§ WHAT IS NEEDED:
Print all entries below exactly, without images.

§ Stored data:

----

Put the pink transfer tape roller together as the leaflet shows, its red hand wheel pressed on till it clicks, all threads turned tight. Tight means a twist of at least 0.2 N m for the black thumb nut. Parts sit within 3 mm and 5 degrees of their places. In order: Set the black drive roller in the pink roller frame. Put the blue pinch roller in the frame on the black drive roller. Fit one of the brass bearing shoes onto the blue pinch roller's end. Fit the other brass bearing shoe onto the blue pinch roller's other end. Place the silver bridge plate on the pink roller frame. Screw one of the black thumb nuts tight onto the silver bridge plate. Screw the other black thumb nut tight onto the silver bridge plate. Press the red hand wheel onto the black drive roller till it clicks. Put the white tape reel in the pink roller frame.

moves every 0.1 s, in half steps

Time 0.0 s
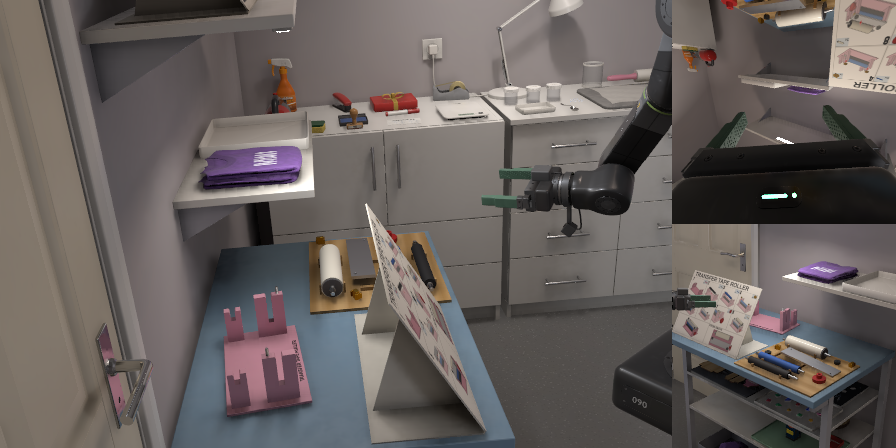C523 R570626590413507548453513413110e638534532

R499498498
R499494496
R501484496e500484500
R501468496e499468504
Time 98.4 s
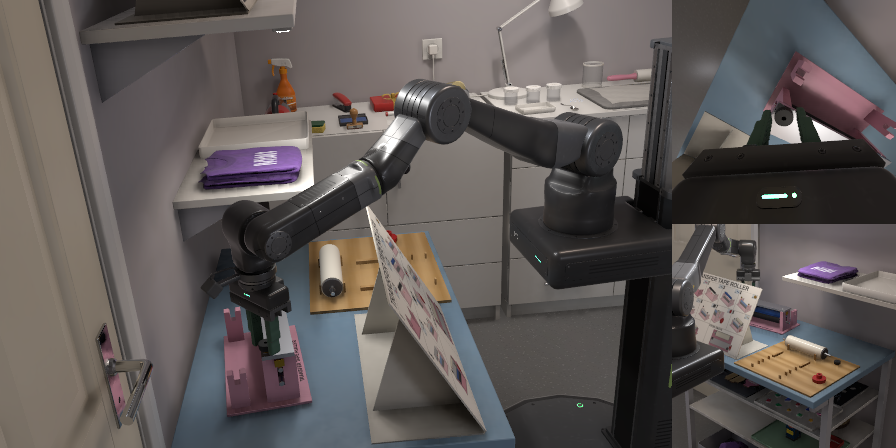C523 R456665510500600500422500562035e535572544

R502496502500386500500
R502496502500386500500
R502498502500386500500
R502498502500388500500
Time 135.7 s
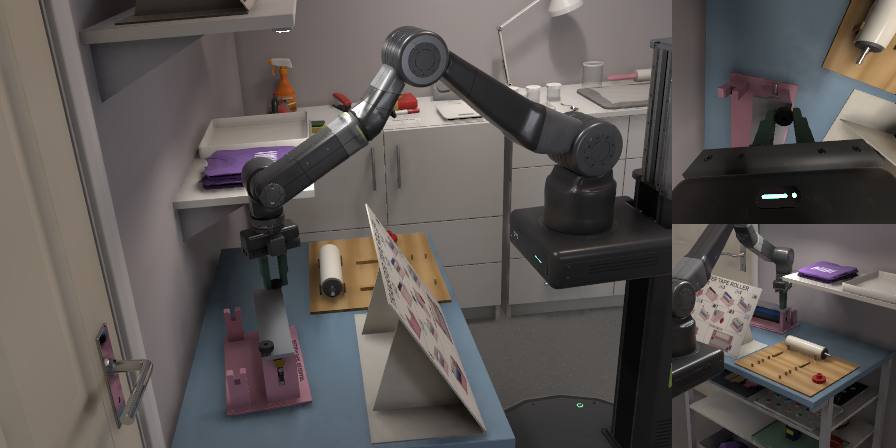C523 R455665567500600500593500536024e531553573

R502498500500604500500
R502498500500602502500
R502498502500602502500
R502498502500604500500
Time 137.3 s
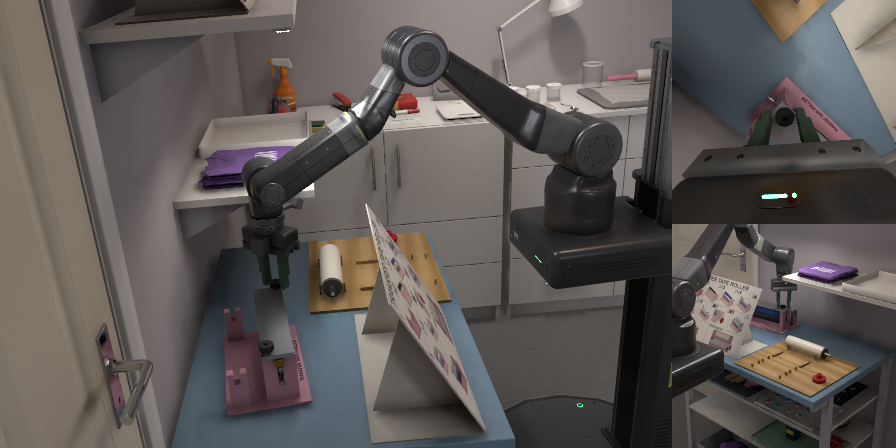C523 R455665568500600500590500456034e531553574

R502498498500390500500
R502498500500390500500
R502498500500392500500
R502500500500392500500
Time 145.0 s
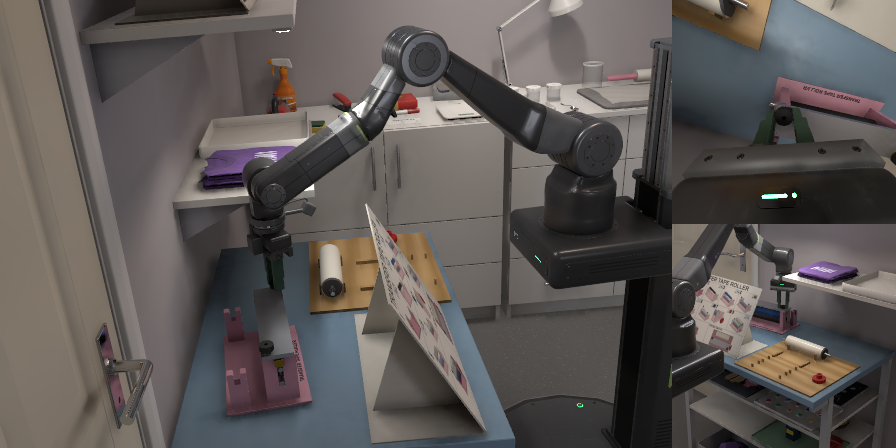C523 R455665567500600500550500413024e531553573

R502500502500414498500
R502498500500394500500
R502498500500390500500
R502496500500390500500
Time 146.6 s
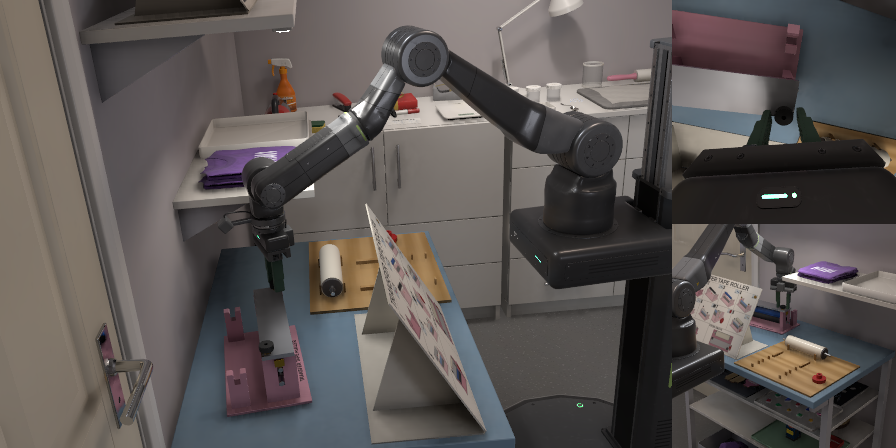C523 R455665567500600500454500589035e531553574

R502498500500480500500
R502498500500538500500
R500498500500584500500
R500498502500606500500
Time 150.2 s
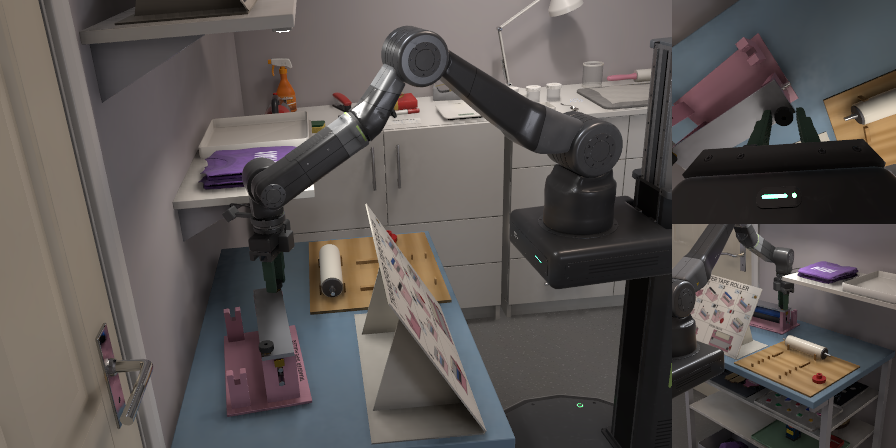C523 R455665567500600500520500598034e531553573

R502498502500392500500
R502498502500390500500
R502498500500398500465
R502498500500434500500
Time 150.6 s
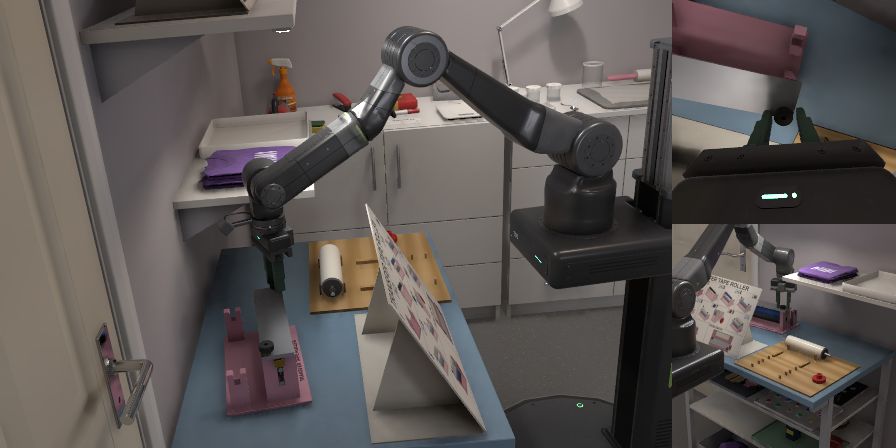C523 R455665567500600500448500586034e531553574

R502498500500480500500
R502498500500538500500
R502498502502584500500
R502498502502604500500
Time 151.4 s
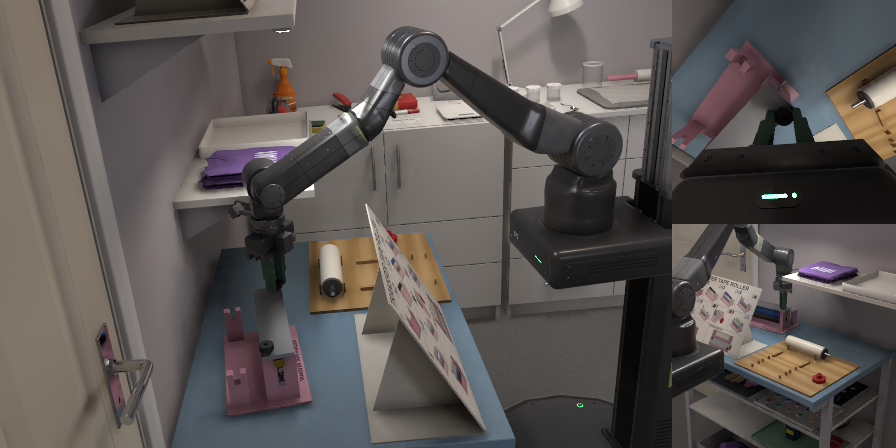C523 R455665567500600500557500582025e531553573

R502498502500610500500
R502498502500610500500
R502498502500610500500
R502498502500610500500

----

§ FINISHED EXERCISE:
Put the pink transfer tape roller together as the leaflet shows, its red hand wheel pressed on till it clicks, all threads turned tight. Tight means a twist of at least 0.2 N m for the black thumb nut. Parts sit within 3 mm and 5 degrees of their places. In order: Set the black drive roller in the pink roller frame. Put the blue pinch roller in the frame on the black drive roller. Fit one of the brass bearing shoes onto the blue pinch roller's end. Fit the other brass bearing shoe onto the blue pinch roller's other end. Place the silver bridge plate on the pink roller frame. Screw one of the black thumb nuts tight onto the silver bridge plate. Screw the other black thumb nut tight onto the silver bridge plate. Press the red hand wheel onto the black drive roller till it clicks. Put the white tape reel in the pink roller frame.

moves every 0.1 s, in half steps

Time 0.0 s
C523 R570626590413507548453513413110e638534532

R499498498
R499494496
R501484496e500484500
R501468496e499468504
Time 98.4 s
C523 R456665510500600500422500562035e535572544

R502496502500386500500
R502496502500386500500
R502498502500386500500
R502498502500388500500
Time 135.7 s
C523 R455665567500600500593500536024e531553573

R502498500500604500500
R502498500500602502500
R502498502500602502500
R502498502500604500500
Time 137.3 s
C523 R455665568500600500590500456034e531553574

R502498498500390500500
R502498500500390500500
R502498500500392500500
R502500500500392500500
Time 145.0 s
C523 R455665567500600500550500413024e531553573

R502500502500414498500
R502498500500394500500
R502498500500390500500
R502496500500390500500
Time 146.6 s
C523 R455665567500600500454500589035e531553574

R502498500500480500500
R502498500500538500500
R500498500500584500500
R500498502500606500500
Time 150.2 s
C523 R455665567500600500520500598034e531553573

R502498502500392500500
R502498502500390500500
R502498500500398500465
R502498500500434500500
Time 150.6 s
C523 R455665567500600500448500586034e531553574

R502498500500480500500
R502498500500538500500
R502498502502584500500
R502498502502604500500
Time 151.4 s
C523 R455665567500600500557500582025e531553573

R502498502500610500500
R502498502500610500500
R502498502500610500500
R502498502500610500500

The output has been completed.